Наружка | страница 31
— Здесь все нормально?
— Мои остались спать в военкомате, твои тут.
— Тогда порядок, — успокоился Соломатин.
И вдруг понял, что не знает, как поступить дальше: распрощаться с Иваном или пригласить с собой в кафе? И то, и другое несет в себе неловкость — если не перед ним, так перед Катей. Лучше, если бы Иван сам извинился и исчез в гостинице. Но он продолжал медлить.
Инициативу в свои маленькие руки взяла Катя.
— Все? — посмотрела она на Бориса. Помахала Ивану: — Мы почти на задании.
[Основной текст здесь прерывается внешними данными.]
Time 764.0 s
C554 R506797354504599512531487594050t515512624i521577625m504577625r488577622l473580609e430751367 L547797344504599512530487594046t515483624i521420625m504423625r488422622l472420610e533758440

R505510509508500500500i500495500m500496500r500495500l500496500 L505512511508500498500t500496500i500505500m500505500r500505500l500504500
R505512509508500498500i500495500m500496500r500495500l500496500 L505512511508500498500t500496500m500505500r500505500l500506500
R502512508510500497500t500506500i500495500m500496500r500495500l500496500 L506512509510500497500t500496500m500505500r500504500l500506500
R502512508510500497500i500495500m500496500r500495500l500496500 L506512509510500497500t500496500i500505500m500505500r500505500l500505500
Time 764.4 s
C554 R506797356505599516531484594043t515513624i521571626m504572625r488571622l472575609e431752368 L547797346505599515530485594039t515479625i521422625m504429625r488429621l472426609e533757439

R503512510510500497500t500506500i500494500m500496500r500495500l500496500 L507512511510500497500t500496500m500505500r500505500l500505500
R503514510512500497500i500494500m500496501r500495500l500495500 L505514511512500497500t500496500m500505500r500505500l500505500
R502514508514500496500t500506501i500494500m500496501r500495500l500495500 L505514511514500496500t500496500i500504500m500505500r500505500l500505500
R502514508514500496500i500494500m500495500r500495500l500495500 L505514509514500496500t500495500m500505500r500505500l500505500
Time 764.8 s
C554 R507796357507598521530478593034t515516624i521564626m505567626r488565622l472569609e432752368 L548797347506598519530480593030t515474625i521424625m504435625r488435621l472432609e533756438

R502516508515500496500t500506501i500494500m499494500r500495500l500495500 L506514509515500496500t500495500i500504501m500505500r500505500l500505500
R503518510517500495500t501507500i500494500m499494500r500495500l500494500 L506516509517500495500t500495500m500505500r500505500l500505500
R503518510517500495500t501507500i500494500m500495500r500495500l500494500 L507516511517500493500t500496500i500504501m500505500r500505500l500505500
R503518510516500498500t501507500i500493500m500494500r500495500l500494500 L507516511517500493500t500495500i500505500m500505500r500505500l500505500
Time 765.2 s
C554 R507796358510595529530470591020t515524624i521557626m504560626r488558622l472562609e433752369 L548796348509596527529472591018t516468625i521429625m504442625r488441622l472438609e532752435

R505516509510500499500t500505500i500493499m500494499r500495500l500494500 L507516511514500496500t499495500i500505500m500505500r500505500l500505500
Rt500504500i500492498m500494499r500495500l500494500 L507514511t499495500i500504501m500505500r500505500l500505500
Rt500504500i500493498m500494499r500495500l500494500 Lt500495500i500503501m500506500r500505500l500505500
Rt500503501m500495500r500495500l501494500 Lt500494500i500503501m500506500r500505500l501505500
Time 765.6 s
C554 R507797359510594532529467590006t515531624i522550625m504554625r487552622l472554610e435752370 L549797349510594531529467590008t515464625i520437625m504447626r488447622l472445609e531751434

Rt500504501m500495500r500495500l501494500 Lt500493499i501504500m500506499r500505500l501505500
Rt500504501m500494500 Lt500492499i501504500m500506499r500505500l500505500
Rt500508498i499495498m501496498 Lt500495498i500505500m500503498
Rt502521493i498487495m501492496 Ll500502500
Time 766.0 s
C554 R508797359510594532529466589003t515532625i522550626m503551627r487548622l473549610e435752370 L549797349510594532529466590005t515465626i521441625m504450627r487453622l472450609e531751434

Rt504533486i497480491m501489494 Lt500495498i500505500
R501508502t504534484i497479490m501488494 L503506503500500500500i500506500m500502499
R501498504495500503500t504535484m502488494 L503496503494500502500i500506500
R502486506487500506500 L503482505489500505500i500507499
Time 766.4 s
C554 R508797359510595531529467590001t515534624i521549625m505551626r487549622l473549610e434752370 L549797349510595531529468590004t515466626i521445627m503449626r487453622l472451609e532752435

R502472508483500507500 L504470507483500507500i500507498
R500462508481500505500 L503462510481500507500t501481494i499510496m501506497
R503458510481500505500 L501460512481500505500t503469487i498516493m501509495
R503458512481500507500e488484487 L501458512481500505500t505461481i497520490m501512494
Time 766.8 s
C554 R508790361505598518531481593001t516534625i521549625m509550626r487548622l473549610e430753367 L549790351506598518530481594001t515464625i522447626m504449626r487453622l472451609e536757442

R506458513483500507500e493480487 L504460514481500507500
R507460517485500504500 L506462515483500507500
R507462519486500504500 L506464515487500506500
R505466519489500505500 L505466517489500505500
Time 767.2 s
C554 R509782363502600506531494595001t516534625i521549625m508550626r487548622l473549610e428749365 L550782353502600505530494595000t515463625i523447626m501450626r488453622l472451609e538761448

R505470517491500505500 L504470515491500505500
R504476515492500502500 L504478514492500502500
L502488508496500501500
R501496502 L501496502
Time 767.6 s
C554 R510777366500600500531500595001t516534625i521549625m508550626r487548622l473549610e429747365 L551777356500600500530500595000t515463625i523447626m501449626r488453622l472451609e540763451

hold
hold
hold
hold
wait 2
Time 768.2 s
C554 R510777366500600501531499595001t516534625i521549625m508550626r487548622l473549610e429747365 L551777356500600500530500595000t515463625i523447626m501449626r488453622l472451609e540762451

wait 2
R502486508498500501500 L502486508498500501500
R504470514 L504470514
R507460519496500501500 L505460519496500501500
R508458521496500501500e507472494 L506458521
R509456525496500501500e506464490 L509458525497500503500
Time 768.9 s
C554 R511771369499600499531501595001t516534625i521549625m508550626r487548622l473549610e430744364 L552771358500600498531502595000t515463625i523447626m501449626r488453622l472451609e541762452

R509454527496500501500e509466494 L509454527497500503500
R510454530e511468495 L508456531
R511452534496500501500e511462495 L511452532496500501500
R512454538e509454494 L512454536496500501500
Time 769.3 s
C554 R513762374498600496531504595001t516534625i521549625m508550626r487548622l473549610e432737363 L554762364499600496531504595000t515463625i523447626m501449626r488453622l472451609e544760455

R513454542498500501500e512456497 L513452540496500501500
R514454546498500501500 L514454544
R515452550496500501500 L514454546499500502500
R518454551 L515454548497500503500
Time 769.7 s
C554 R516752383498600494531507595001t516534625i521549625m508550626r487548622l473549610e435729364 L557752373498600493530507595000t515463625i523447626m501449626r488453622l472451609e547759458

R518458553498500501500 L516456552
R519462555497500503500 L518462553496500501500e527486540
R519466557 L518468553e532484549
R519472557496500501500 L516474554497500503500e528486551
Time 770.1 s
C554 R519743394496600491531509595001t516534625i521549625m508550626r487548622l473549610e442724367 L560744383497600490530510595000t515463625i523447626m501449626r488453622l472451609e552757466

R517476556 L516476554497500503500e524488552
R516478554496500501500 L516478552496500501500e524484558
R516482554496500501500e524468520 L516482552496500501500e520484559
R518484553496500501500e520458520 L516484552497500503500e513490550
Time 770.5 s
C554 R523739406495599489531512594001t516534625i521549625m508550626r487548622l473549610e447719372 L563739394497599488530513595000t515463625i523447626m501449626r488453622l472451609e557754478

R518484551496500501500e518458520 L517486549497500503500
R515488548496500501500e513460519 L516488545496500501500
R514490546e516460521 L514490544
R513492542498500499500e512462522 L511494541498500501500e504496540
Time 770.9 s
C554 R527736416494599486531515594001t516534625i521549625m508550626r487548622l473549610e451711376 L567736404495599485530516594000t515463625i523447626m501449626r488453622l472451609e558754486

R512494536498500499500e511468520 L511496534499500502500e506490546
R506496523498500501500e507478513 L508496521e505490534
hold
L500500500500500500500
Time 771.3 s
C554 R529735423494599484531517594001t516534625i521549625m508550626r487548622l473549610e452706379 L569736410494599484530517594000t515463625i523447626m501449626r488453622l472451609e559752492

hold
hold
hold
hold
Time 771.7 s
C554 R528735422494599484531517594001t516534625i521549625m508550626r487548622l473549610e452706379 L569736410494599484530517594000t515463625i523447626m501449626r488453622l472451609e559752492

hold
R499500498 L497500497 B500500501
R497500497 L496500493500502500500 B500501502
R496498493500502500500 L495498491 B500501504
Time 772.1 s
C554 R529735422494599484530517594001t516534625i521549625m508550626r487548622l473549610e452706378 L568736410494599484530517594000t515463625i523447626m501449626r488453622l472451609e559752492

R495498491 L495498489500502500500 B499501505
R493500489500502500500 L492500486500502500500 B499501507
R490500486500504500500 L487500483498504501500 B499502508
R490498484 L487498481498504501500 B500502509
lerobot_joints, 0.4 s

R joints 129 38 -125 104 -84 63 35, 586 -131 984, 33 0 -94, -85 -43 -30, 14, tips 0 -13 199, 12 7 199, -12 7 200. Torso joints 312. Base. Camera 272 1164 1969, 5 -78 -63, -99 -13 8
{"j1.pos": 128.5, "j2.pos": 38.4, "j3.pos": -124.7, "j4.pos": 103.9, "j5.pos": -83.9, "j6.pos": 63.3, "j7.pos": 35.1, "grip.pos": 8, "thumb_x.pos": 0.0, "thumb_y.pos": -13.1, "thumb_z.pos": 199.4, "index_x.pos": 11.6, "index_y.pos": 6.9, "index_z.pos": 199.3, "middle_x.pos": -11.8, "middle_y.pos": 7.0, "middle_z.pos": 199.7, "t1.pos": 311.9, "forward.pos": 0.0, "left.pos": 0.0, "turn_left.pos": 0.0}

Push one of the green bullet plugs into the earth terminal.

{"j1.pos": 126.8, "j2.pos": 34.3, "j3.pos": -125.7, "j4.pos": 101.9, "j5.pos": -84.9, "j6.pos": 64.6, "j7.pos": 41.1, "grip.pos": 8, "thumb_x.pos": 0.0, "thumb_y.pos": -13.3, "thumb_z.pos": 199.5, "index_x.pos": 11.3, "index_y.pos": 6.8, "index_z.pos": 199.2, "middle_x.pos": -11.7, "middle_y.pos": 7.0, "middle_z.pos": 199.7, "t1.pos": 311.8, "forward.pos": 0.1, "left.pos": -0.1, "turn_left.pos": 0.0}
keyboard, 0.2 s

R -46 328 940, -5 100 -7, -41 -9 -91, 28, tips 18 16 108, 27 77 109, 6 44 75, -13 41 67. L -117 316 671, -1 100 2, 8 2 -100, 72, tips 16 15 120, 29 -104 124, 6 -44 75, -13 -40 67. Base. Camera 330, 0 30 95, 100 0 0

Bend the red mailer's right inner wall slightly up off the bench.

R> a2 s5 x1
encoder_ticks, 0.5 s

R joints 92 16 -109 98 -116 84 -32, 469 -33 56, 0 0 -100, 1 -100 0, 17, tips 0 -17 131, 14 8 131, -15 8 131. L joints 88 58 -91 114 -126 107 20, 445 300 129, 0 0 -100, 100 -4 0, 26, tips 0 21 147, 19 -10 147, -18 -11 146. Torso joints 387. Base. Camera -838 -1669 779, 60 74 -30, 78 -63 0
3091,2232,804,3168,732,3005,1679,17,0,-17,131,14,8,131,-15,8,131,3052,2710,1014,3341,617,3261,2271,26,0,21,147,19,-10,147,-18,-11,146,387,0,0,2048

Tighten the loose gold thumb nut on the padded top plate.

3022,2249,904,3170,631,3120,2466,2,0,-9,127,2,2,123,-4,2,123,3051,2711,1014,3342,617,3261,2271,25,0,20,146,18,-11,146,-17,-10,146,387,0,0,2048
Но вернемся. Едва отошли, поинтересовалась:
— Чего он так смотрел на меня, будто я не взяла с негр налог на прибыль?
— Его жена — моя первая любовь. Или теперь уже симпатия. Или, скорее всего, просто память о детстве, — не зная почему, признался Борис.
— И эта тайна всем троим известна?
— Само собой.
— Она не мешает вам дружить? — Соломатин лишь вздохнул. Первое время после прихода Черевача в налоговую полицию они виделись довольно часто, но потом стали не то что тяготиться друг другом, а испытывать определенные неудобства. Тут еще однажды в столовой столкнулись с Людмилой. Когда Черевач оформлялся в Департамент, она была в отпуске. Людмила ошалело взглянула на них.
— Иван Черевач, капитан налоговой полиции, — представился Иван.
Люда столь недоверчиво посмотрела, но не на него, а на Бориса, что тот улыбнулся: да, это так.
— Мы на диете или будем кушать? — вывела ее из оцепенения раздатчица.
Люда села за другой столик. Но несколько раз оглянулась словно не веря своим глазам.
Ни Борис, ни Иван не завели о ней разговор, выводя ее как бы за рамки своих отношений. Что ж, мужчины нередко предают женщин ради своих интересов.
Но, к сожалению, существовала еще и Надя, и хотя они старательно не касались и ее, легче и спокойнее оказалось ограничить свои встречи. На счастье, «физики» переехали в новое здание, осели там и почти исчезли из поля зрения Бориса.
Так что чем реже встречался теперь Борис с Иваном, тем, на удивление, более искренними становились их рукопожатия. И если отвечать на вопрос Кати — то нет, тайная явь не мешала их дружбе. Другое дело, что и дружба становилась все призрачнее, уступая место деловым, служебным отношениям, не лишенным в то же время юношеской романтичности.
Соломатин как-то набрался смелости и заикнулся Моржаретову насчет Людмилы — ее связь с криминальной структурой просчитывалась даже дилетантом. Но начопер резко оборвал — не твое, не лезь.
Не лезть так не лезть, это еще лучше. Он и спрашивал, чтобы не носить тяжкий груз на душе. Если бы еще не встречаться с ней. А то каждый раз, увидев ее, статную и царственную, начинал чувствовать сердце. Его-то не остановишь, ему не прикажешь.